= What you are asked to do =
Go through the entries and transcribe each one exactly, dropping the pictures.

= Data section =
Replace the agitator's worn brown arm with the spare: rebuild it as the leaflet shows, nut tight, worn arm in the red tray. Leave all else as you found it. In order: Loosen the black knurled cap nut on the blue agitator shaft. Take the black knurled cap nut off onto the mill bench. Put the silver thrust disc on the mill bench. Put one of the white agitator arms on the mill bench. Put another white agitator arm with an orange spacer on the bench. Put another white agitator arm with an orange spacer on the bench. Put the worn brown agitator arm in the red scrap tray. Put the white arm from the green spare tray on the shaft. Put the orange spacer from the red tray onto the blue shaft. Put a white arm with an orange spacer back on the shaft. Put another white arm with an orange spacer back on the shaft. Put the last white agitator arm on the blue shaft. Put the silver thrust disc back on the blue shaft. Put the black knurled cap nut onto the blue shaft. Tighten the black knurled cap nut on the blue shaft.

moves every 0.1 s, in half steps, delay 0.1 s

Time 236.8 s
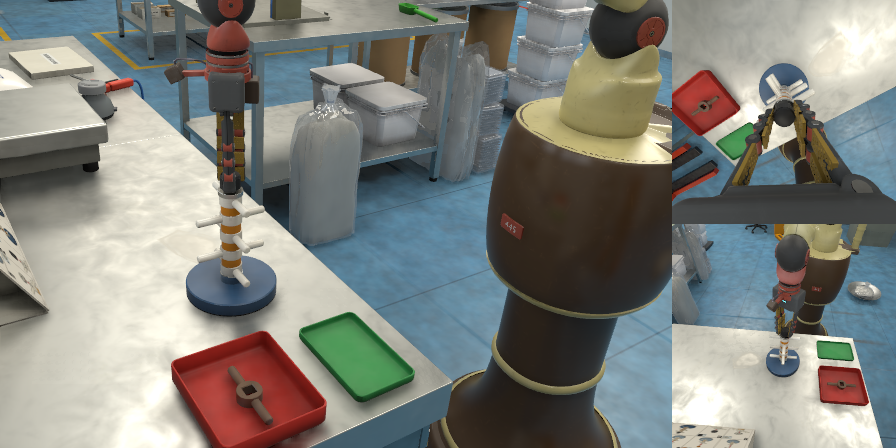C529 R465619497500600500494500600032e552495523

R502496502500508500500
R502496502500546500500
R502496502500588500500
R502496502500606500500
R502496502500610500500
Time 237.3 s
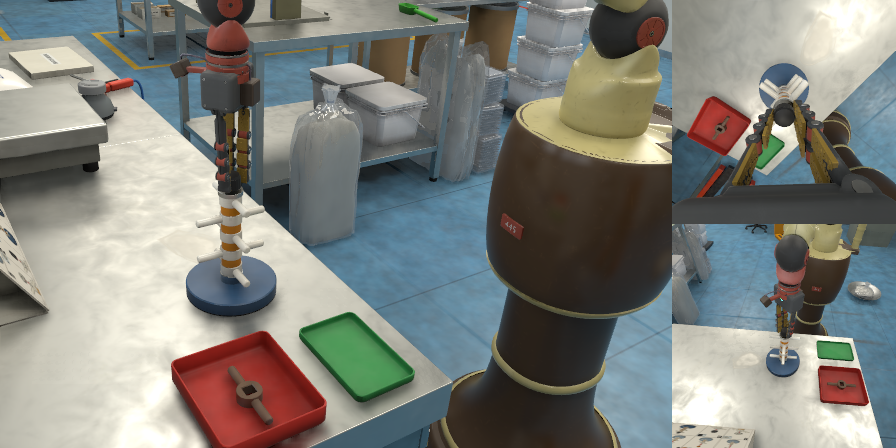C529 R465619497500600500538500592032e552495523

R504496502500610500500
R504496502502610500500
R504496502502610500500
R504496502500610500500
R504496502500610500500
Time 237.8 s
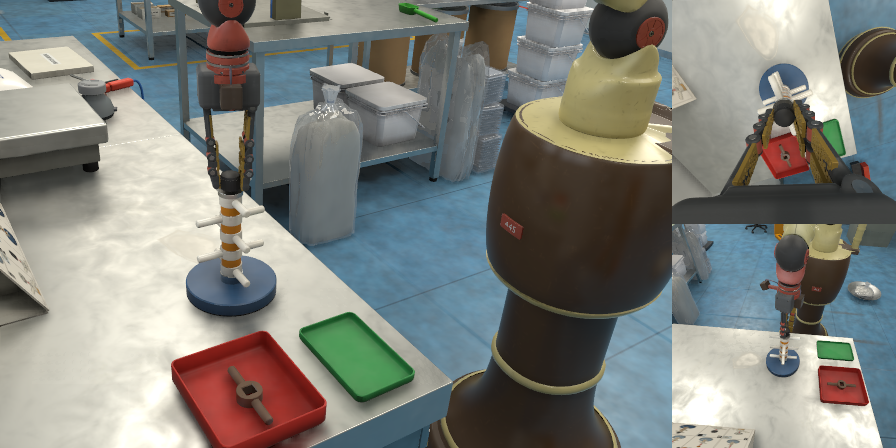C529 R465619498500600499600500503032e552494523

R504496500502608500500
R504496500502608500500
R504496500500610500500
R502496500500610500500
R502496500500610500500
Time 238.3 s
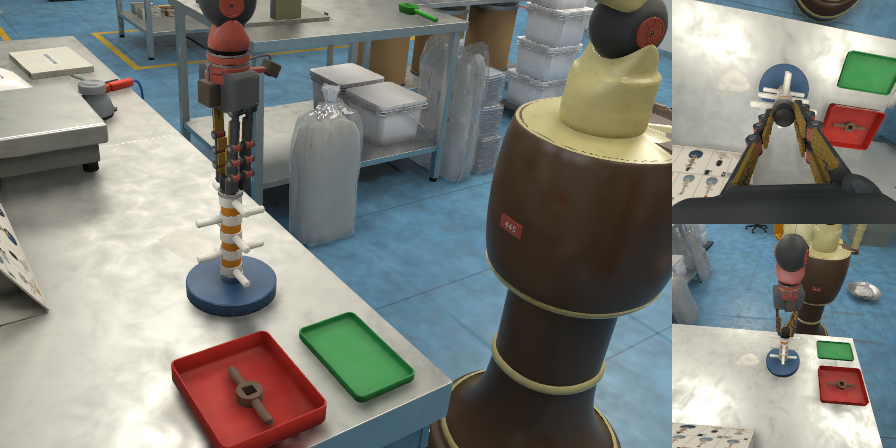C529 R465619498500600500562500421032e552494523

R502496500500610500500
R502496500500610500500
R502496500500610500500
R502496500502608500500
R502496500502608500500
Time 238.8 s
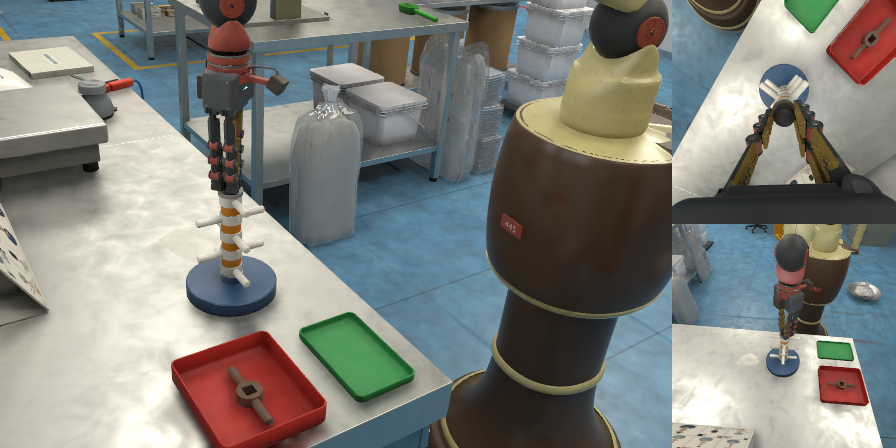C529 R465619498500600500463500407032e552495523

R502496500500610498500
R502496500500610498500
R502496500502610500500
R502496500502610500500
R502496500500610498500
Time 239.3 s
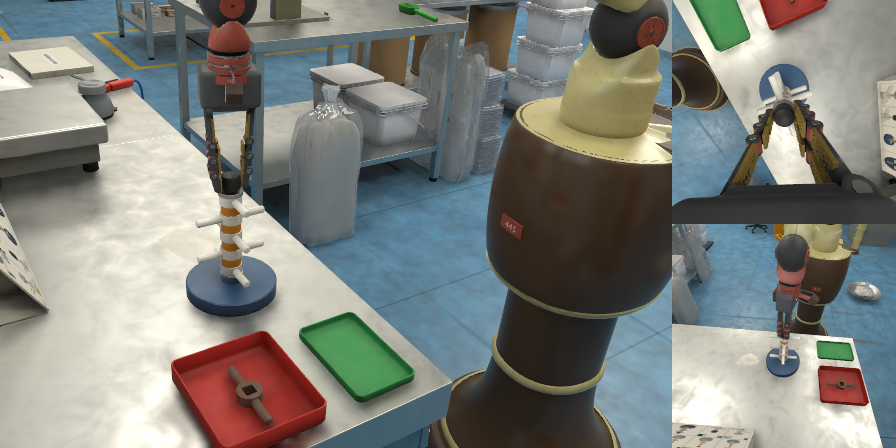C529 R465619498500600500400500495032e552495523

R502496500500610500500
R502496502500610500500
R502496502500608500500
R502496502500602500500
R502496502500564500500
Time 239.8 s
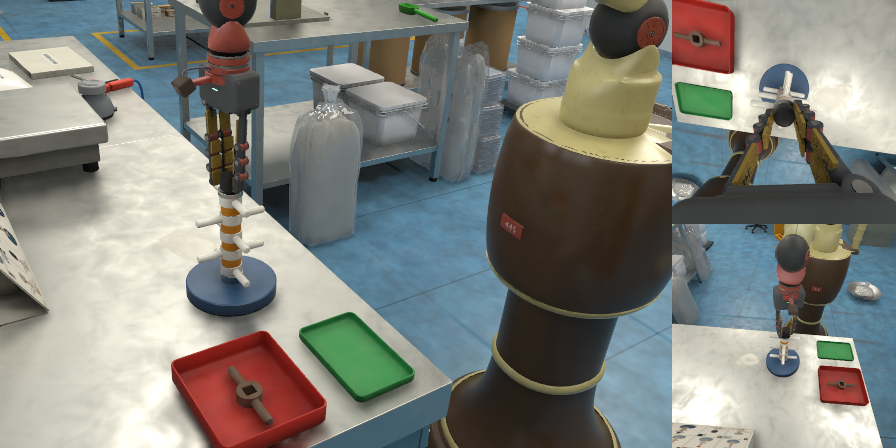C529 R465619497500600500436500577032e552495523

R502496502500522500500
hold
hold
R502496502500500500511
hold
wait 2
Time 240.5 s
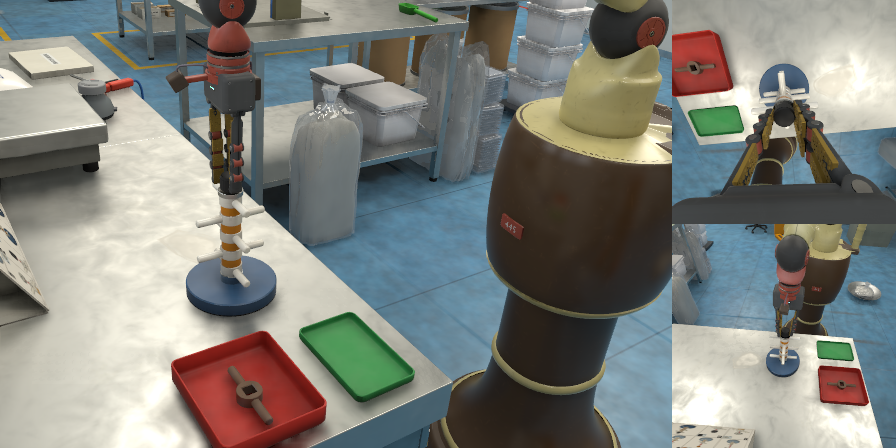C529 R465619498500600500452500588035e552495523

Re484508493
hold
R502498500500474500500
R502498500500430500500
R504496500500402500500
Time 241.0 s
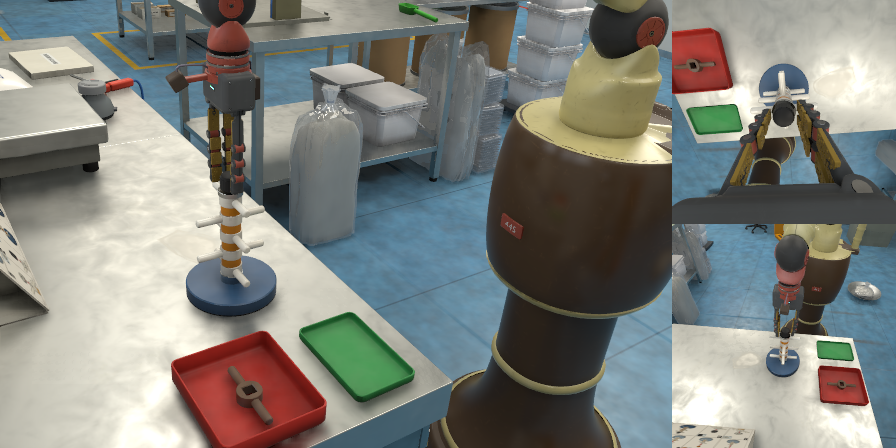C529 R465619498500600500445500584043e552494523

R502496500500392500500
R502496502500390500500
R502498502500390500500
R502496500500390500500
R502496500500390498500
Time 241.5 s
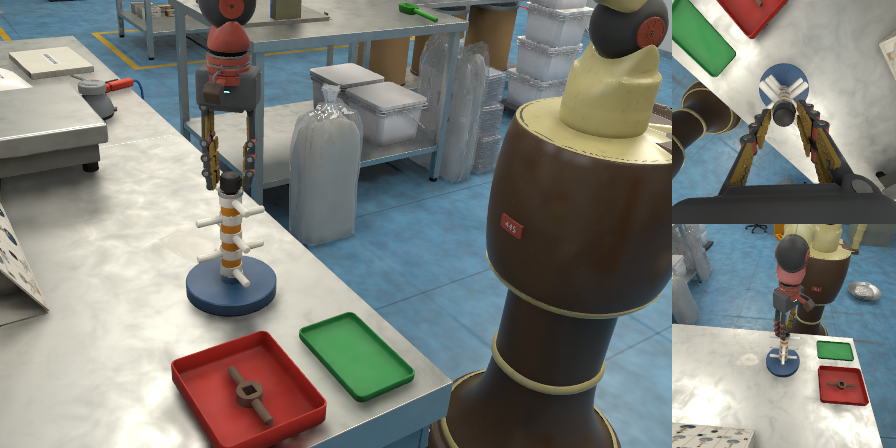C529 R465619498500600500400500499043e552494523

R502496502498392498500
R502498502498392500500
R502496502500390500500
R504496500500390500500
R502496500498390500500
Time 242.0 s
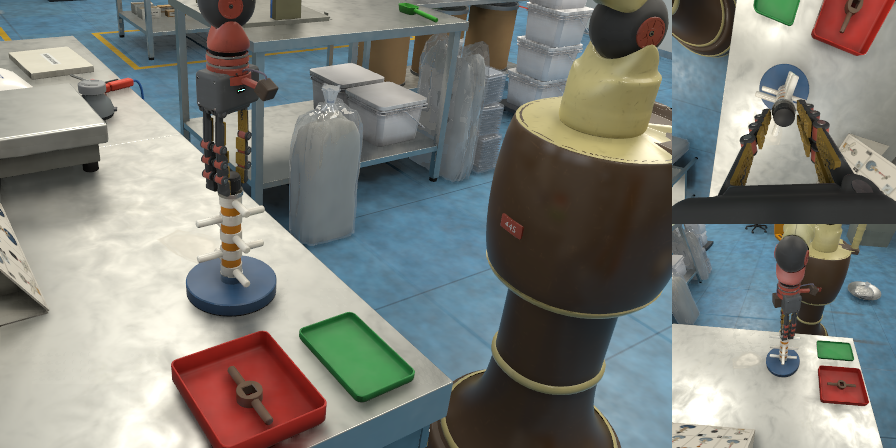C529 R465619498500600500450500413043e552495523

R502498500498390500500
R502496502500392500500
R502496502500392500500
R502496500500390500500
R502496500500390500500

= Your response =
Replace the agitator's worn brown arm with the spare: rebuild it as the leaflet shows, nut tight, worn arm in the red tray. Leave all else as you found it. In order: Loosen the black knurled cap nut on the blue agitator shaft. Take the black knurled cap nut off onto the mill bench. Put the silver thrust disc on the mill bench. Put one of the white agitator arms on the mill bench. Put another white agitator arm with an orange spacer on the bench. Put another white agitator arm with an orange spacer on the bench. Put the worn brown agitator arm in the red scrap tray. Put the white arm from the green spare tray on the shaft. Put the orange spacer from the red tray onto the blue shaft. Put a white arm with an orange spacer back on the shaft. Put another white arm with an orange spacer back on the shaft. Put the last white agitator arm on the blue shaft. Put the silver thrust disc back on the blue shaft. Put the black knurled cap nut onto the blue shaft. Tighten the black knurled cap nut on the blue shaft.

moves every 0.1 s, in half steps, delay 0.1 s

Time 236.8 s
C529 R465619497500600500494500600032e552495523

R502496502500508500500
R502496502500546500500
R502496502500588500500
R502496502500606500500
R502496502500610500500
Time 237.3 s
C529 R465619497500600500538500592032e552495523

R504496502500610500500
R504496502502610500500
R504496502502610500500
R504496502500610500500
R504496502500610500500
Time 237.8 s
C529 R465619498500600499600500503032e552494523

R504496500502608500500
R504496500502608500500
R504496500500610500500
R502496500500610500500
R502496500500610500500
Time 238.3 s
C529 R465619498500600500562500421032e552494523

R502496500500610500500
R502496500500610500500
R502496500500610500500
R502496500502608500500
R502496500502608500500
Time 238.8 s
C529 R465619498500600500463500407032e552495523

R502496500500610498500
R502496500500610498500
R502496500502610500500
R502496500502610500500
R502496500500610498500
Time 239.3 s
C529 R465619498500600500400500495032e552495523

R502496500500610500500
R502496502500610500500
R502496502500608500500
R502496502500602500500
R502496502500564500500
Time 239.8 s
C529 R465619497500600500436500577032e552495523

R502496502500522500500
hold
hold
R502496502500500500511
hold
wait 2
Time 240.5 s
C529 R465619498500600500452500588035e552495523

Re484508493
hold
R502498500500474500500
R502498500500430500500
R504496500500402500500
Time 241.0 s
C529 R465619498500600500445500584043e552494523

R502496500500392500500
R502496502500390500500
R502498502500390500500
R502496500500390500500
R502496500500390498500
Time 241.5 s
C529 R465619498500600500400500499043e552494523

R502496502498392498500
R502498502498392500500
R502496502500390500500
R504496500500390500500
R502496500498390500500
Time 242.0 s
C529 R465619498500600500450500413043e552495523

R502498500498390500500
R502496502500392500500
R502496502500392500500
R502496500500390500500
R502496500500390500500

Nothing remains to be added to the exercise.